2012-10-01 Thread Marty Lederman
Fortunately, the question here is far, far removed from whether the state
can or should require anyone to perform an abortion, or to kill in battle.
It is, instead, whether the state can require employers to take some of the
money they would have used to pay employee salaries, or taxes -- some of
which would foreseeably have been used to pay for contraception (or even
abortions, in the case of salaries), anyway -- and instead use it to
partially subsidize an insurance plan that, like salaries and taxes, is
used to pay for countless goods and services, some of which involve
contraception, but only when someone else (the employee) chooses to use it
for that purpose.  (FWIW, I believe the law does not allow HHS to require
plans to cover abortions, and the Rule therefore does not do so.)

Doug, a couple of your posts here have suggested that even in the cases of
salaries and taxes being used for contraception, there is a substantial
burden on the religious exercise of objectors, but one that might be
overcome by a compelling government interest.  For anyone who starts from
that view, the HHS would certainly raise a harder question.  But I am not
aware of any employer, or Catholic theologian, who takes the view that the
payment of taxes or salaries is wrongful just because the employer knows
that they will be put to use for contraception and (in the case of
salaries) abortions . . . and many other things, besides, that are wrongful
in the eyes of the employer.

Thus the question here is whether the state ought to take at face value the
assertions of some employers that the moral obligation changes dramatically
when the money is used for partial subsidization of an insurance plan,
rather than for taxes or salaries.  I actually think this is a complex
question, as to which I deeply appreciate the many thoughtful views others
have contributed to this thread.  But whatever the merits of that
distinction, the case is a far cry from compelling the employer to kill
another human being.

On Mon, Oct 1, 2012 at 7:27 PM, Douglas Laycock dlayc...@virginia.eduwrote:

 We have a long political tradition of treating objections to killing as a
 special claim, deserving special protection. We have exempted conscientious
 objectors in all our wars, even when national existence was on the line,
 and notwithstanding powerful incentives to dubious conversions or false
 claims.

 This protection has not been as broad as objectors would like; it is not
 immune to limitation when government chooses to assert its compelling
 interests. But it received very strong protection that grew stronger over
 time.

 In the war case, we all agree that draftees may be asked to kill other
 human beings, but the majority says these are lawful killings, and the
 minority says they are killings prohibited by God.

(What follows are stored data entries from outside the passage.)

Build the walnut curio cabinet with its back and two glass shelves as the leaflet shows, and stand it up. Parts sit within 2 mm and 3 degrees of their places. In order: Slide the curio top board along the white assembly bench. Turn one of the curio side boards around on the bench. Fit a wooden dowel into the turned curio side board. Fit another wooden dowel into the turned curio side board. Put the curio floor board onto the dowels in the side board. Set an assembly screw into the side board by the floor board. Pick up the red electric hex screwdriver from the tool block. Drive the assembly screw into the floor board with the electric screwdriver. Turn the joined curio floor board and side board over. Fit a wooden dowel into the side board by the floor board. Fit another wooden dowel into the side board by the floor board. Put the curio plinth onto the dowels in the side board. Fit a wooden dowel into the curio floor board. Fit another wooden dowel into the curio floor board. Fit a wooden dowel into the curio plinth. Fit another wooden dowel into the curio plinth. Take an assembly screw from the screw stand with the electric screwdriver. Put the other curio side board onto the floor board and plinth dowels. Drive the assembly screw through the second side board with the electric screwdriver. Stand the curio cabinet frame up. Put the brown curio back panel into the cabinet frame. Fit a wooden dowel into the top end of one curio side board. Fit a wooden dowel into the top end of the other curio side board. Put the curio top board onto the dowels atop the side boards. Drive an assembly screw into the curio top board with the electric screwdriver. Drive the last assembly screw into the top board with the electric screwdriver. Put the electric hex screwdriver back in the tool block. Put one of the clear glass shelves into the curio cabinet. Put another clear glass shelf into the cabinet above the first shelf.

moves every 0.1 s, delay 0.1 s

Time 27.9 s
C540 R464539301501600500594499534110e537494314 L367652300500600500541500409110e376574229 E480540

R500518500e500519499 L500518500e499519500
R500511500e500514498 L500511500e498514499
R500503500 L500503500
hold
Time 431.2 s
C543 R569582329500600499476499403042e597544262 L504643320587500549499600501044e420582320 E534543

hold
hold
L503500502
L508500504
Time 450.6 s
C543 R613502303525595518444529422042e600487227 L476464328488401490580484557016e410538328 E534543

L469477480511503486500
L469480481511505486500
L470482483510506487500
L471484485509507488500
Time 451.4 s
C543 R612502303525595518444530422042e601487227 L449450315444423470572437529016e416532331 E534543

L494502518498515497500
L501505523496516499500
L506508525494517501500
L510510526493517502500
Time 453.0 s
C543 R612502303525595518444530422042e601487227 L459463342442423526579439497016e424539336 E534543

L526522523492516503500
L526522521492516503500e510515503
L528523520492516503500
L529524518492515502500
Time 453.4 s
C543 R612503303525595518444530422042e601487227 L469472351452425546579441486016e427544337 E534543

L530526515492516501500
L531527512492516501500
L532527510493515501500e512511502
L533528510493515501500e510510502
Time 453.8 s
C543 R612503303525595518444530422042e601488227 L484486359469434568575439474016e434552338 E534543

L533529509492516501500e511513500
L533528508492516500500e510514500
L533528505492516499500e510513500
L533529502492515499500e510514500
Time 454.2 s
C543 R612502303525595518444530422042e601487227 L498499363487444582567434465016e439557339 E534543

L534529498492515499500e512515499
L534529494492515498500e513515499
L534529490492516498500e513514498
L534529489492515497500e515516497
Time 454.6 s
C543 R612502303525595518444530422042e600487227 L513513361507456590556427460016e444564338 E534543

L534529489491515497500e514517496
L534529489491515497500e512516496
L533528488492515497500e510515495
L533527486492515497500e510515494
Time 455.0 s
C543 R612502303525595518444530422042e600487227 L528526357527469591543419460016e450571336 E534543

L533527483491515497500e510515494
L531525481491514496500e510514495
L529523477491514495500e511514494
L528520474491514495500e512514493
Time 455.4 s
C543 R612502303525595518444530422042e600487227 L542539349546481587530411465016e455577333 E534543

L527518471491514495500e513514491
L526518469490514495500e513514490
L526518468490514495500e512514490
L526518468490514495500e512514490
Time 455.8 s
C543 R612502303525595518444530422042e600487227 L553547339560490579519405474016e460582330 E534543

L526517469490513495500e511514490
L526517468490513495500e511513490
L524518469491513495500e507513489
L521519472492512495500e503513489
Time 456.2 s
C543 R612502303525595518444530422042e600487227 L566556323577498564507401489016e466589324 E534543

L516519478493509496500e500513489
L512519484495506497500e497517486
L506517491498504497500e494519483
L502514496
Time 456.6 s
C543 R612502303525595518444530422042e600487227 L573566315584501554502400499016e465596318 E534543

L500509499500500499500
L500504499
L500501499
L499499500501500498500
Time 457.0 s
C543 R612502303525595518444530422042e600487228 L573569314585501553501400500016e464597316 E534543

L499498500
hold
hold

 In the abortion case, the majority believes it is not a killing of a human
 being; the conscientious objector believes it is. The disagreement over the
 nature of the killing comes at a slightly different point; I do not claim
 that the cases are identical.

 I do believe that there are sound reasons, reflected in our legal and
 political tradition, to give special deference to what the conscientious
 objector believes is a refusal to kill another human being.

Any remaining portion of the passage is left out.